In 1991, appellant, Daniel Carroll, was convicted of cocaine possession, carrying a concealed weapon, and having a weapon while under disability, with various accompanying specifications, and he was sentenced to prison. On appeal, the court of appeals affirmed the judgment. See State v. Carroll (June 10, 1993), Cuyahoga App. No. 62747, unreported, 1993 WL 204587; see, also, State v. Carroll (1995), 72 Ohio St.3d 87, 647 N.E.2d 784, where we affirmed the denial of Carroll’s application to reopen the appeal.
In October 1993, Carroll filed a petition for postconviction relief, which the common pleas court denied in 1994.
In 1995, Carroll filed a second petition for postconviction relief in which he requested that his trial court correct his “illegal” sentence. In May 1996, appellee, Cuyahoga County Common Pleas Court Judge Daniel O. Corrigan, denied the requested relief.
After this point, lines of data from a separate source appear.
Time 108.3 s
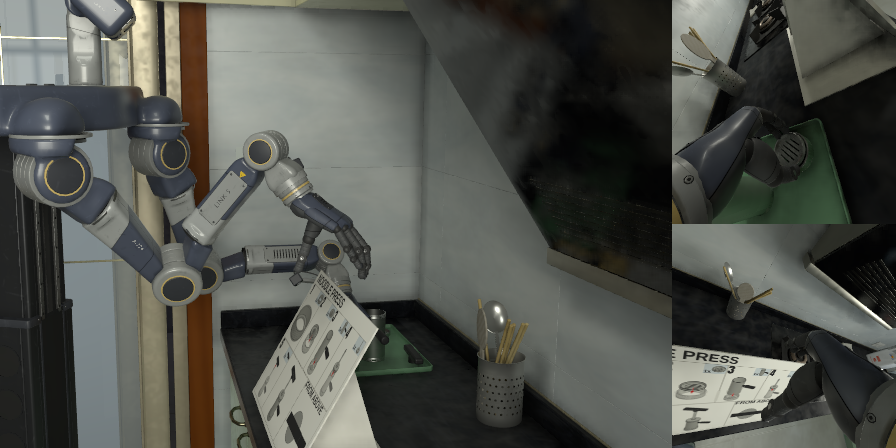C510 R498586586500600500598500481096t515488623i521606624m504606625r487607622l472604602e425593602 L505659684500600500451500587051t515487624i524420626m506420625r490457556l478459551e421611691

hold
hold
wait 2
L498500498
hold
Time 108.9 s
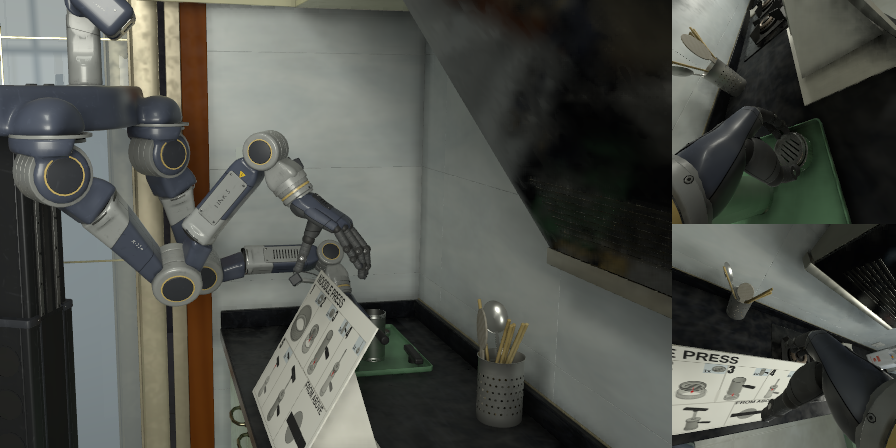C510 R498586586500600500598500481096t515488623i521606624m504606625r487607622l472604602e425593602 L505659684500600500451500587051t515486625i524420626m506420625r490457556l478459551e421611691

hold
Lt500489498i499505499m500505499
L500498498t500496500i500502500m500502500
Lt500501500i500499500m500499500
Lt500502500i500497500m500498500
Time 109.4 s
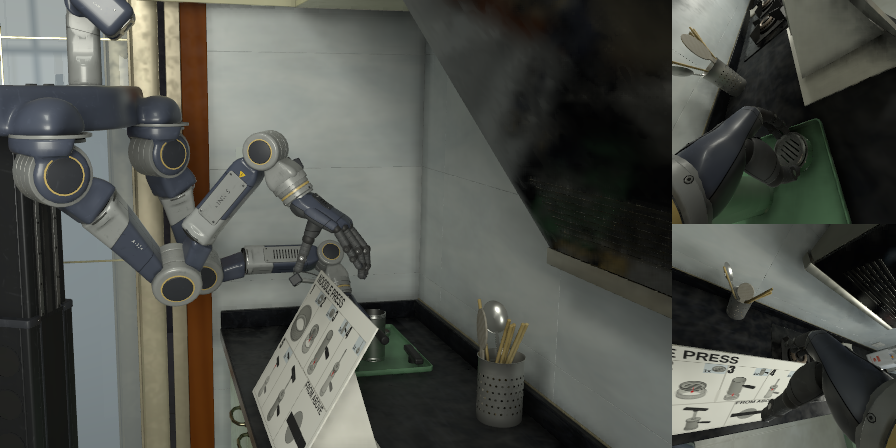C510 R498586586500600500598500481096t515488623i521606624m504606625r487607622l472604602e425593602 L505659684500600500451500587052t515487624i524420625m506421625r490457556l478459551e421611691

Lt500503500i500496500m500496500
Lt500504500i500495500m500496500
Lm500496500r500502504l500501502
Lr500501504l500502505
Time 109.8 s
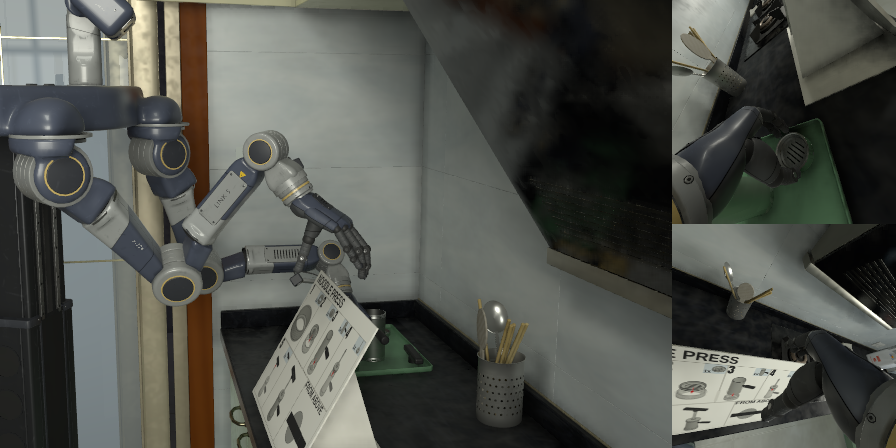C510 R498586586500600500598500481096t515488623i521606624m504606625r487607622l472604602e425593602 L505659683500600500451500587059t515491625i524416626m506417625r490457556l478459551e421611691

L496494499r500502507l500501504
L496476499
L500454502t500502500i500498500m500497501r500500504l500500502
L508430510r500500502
In 1998, Carroll filed a complaint in the Court of Appeals for Cuyahoga County for a writ of mandamus to compel Judge Corrigan to issue findings of fact and conclusions of law on his May 1996 denial of Carroll’s second petition for postconviction relief. The court of appeals denied the writ, and, in 1999, we affirmed the judgment because “Judge Corrigan did not have any duty to issue findings of fact and conclusions of law on Carroll’s successive petition for postconviction relief.” State ex rel. Carroll v. Corrigan (1999), 84 Ohio St.3d 529, 530, 705 N.E.2d 1226, 1227.
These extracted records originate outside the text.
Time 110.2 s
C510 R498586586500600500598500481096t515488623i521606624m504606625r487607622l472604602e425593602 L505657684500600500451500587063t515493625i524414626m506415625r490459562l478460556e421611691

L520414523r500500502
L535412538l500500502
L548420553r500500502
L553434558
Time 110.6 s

In June 2000, Carroll filed another complaint in the court of appeals, again requesting a writ of mandamus to compel Judge Corrigan to provide findings of fact and conclusions of law on his May 1996 denial of Carroll’s successive petition for postconviction relief. The court of appeals subsequently dismissed the petition.
*332 Daniel Carroll, pro se.
William D. Mason, Cuyahoga County Prosecuting Attorney, and Andrew J. Nichol, Assistant Prosecuting Attorney, for appellee.
In his appeal as of right from that dismissal, Carroll asserts that because his second petition for postconviction relief raised different issues from his first petition, a writ of mandamus should be granted to compel Judge Corrigan to render findings of fact and conclusions of law on the 1996 denial of Carroll’s second petition for postconviction relief.
Carroll’s assertion is meritless. Res judicata bars Carroll from seeking the same relief in this mandamus action that he requested in his previous mandamus action. See, e.g., State ex rel. Collins v. Pokorny (1999), 86 Ohio St.3d 70, 71, 711 N.E.2d 683, 684. The judgment in his first mandamus action is conclusive on all claims that either were or might have been litigated in the first lawsuit. Brown v. Dayton (2000), 89 Ohio St.3d 245, 248, 730 N.E.2d 958, 962.
Moreover, even if res judicata did not bar Carroll’s second mandamus action, he was not entitled to the requested extraordinary relief because the issuance of findings of fact and conclusions of law on his successive petition was within Judge Corrigan’s discretion, and a writ of mandamus will not issue to control judicial discretion, even if that discretion is abused. State ex rel. Jennings v. Nurre (1995), 72 Ohio St.3d 596, 598, 651 N.E.2d 1006, 1008; R.C. 2731.03 and 2953.23(A).
Based on the foregoing, we affirm the judgment of the court of appeals.
Judgment affirmed.
Moyer, C.J., Douglas, Resnick, F.E. Sweeney, Pfeifer, Cook and Lundberg Stratton, JJ., concur.